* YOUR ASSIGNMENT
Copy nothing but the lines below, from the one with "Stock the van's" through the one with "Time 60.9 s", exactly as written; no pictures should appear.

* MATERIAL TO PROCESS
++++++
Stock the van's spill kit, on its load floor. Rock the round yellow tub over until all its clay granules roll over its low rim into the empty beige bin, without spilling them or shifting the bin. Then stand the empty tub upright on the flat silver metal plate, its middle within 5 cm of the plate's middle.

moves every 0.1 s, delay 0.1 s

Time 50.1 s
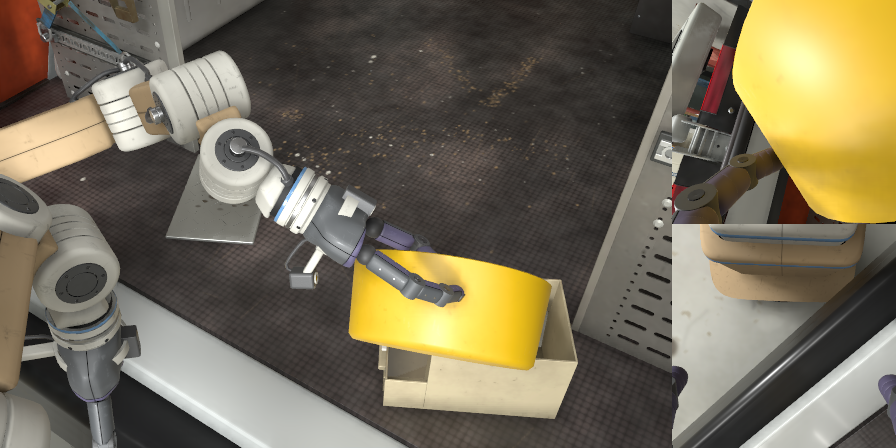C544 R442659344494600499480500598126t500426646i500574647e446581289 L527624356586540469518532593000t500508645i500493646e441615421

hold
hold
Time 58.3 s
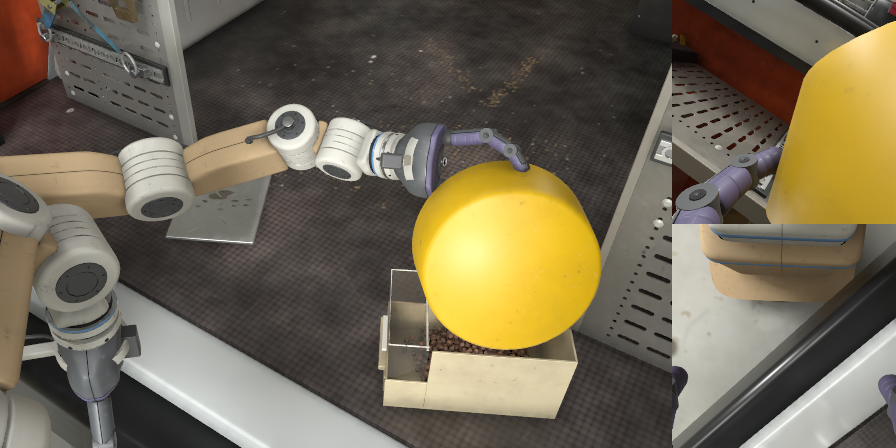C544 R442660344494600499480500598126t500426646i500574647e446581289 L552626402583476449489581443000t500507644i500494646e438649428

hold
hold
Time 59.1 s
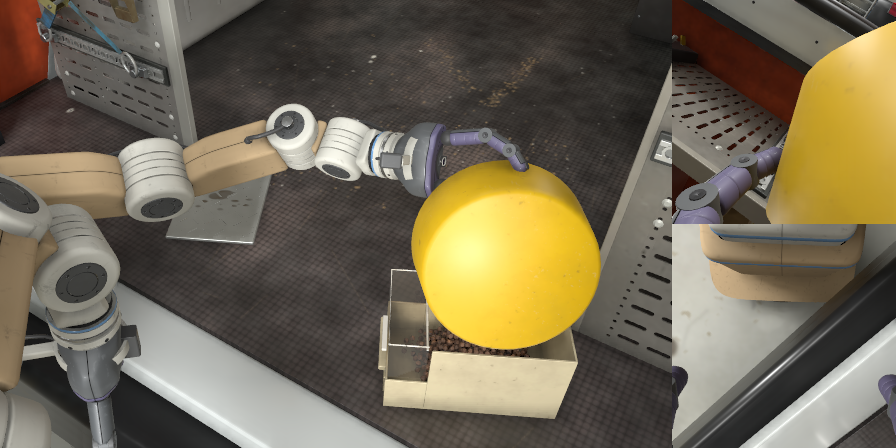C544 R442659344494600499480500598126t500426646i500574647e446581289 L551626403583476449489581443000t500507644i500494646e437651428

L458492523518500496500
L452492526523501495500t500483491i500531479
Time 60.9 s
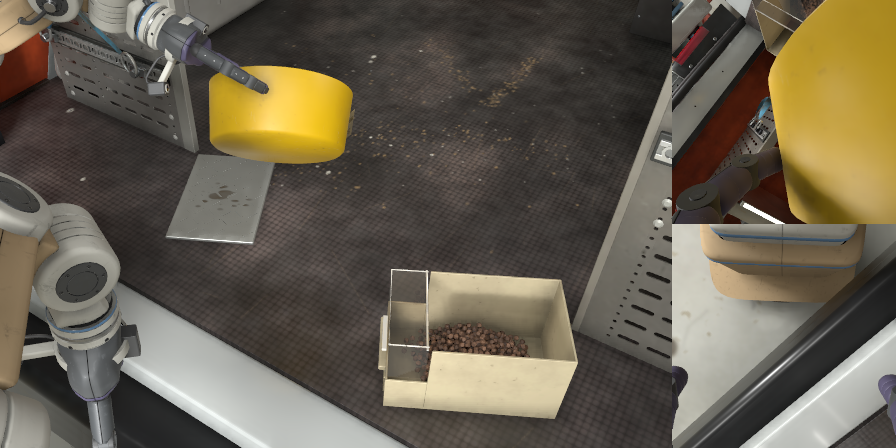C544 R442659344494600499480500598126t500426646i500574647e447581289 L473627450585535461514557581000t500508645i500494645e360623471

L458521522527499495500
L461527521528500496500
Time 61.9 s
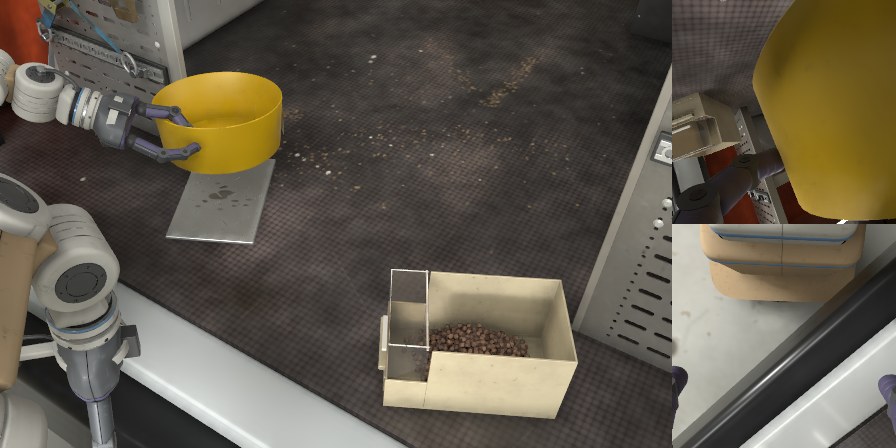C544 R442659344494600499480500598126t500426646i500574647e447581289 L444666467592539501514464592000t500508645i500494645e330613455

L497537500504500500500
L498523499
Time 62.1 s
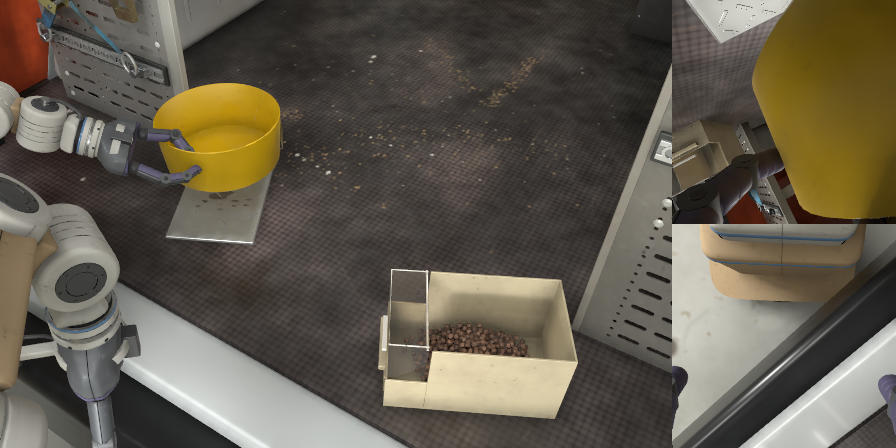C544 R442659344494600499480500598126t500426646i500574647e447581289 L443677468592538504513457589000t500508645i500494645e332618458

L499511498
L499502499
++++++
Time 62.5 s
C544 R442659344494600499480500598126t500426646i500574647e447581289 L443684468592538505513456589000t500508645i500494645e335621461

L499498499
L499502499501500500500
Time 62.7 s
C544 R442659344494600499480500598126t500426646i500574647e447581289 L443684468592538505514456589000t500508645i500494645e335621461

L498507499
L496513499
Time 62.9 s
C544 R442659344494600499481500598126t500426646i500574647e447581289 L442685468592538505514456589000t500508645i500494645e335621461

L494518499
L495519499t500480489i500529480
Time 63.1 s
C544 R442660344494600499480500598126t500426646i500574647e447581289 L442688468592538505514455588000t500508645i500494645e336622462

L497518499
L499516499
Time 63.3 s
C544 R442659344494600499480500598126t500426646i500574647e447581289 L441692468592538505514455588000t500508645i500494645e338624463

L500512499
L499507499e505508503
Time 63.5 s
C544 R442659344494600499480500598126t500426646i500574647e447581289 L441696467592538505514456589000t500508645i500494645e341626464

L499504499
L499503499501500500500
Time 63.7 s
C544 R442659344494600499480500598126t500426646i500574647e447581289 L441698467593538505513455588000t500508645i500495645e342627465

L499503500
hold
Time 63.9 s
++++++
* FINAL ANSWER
Stock the van's spill kit, on its load floor. Rock the round yellow tub over until all its clay granules roll over its low rim into the empty beige bin, without spilling them or shifting the bin. Then stand the empty tub upright on the flat silver metal plate, its middle within 5 cm of the plate's middle.

moves every 0.1 s, delay 0.1 s

Time 50.1 s
C544 R442659344494600499480500598126t500426646i500574647e446581289 L527624356586540469518532593000t500508645i500493646e441615421

hold
hold
Time 58.3 s
C544 R442660344494600499480500598126t500426646i500574647e446581289 L552626402583476449489581443000t500507644i500494646e438649428

hold
hold
Time 59.1 s
C544 R442659344494600499480500598126t500426646i500574647e446581289 L551626403583476449489581443000t500507644i500494646e437651428

L458492523518500496500
L452492526523501495500t500483491i500531479
Time 60.9 s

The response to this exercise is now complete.